L’intervention de l’UMIH, soutenue par le GPS (Groupement des professions de services) a permis de faire bouger la ligne du Comité exécutif du Medef qui a adopté une position commune : il a donné son accord pour ouvrir la négociation, mais celle-ci devra être ambitieuse et globale, et l’Etat devra prendre ses responsabilités, notamment sur la question des travailleurs transfrontaliers. La sur-taxation des contrats-courts ne peut être le seul préalable à l’ouverture des négociations sur l’assurance chômage.

 

L’assurance chômage est un enjeu de solidarité nationale, à ce titre la future négociation amenant à une réforme de fond permettrait d’éviter toute discrimination entre les salariés.

 

Quel a été le rôle de l’UMIH ?

Hervé BECAM, Président de la Commission Sociale et Thierry GREGOIRE, Porte-parole de la négociation sociale , mènent un travail de fond, sans relâche et décisif. Ils sont montés au créneau pour faire bouger les lignes des instances interprofessionnelles en appelant à une réforme globale de l’assurance chômage afin de respecter le principe de solidarité nationale.

 

L’UMIH a fait valoir la réalité économique des entreprises CHRD : elles ont recours à des contrats-courts pour remédier à un accroissement ponctuel et temporaire d’activité. Surtaxer les contrats courts pénaliserait les entreprises qui créent de la richesse et de l’emploi.

 

Et après ?

En étant membre des instances interprofessionnelles, l’UMIH restera particulièrement attentive lors des discussions avec les partenaires sociaux pour respecter la position commune adoptée hier par l’ensemble des fédérations membres du Medef.

 

Communiqué de presse du Medef du 13/02/17

« Le Conseil exécutif du Medef a débattu de l'importance de l'assurance chômage et a réaffirmé son attachement à la gestion paritaire de ce système.
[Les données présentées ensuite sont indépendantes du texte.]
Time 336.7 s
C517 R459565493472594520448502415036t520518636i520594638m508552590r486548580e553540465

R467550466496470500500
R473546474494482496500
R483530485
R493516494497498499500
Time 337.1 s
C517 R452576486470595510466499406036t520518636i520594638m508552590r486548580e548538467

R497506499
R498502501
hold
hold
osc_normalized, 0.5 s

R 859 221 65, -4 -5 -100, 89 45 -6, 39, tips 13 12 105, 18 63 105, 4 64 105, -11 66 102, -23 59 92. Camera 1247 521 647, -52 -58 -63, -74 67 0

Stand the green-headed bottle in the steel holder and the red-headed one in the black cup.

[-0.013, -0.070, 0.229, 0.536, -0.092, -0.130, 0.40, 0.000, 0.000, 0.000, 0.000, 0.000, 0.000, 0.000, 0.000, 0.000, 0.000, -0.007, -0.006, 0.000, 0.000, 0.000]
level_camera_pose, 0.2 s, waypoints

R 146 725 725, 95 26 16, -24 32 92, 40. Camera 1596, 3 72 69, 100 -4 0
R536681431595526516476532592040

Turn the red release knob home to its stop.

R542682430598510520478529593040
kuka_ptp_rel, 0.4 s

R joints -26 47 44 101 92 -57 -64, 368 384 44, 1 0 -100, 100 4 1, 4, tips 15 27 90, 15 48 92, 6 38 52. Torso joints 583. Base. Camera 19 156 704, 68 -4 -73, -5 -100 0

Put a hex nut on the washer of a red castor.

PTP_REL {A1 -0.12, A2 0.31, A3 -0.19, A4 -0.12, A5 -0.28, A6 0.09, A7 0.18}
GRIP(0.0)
Il a donné mandat à Alexandre Saubot pour ouvrir une négociation avec les organisations syndicales afin de proposer une réforme ambitieuse, pérenne et qui permette de résoudre le déficit structurel de l'assurance chômage. Cela signifiera notamment que l'Etat devra prendre ses responsabilités (frontaliers, financement de Pôle emploi, etc.) et assumer les coûts issus de ces choix politiques. Le Medef espère que le gouvernement sera au rendez-vous.

Par ailleurs le Conseil exécutif a rappelé l'impérieuse nécessité de ne pas alourdir le coût du travail et a insisté sur le besoin de flexibilité de notre économie. Il souhaite que ces aspects soient abordés avec les partenaires sociaux lors de leurs prochaines discussions. »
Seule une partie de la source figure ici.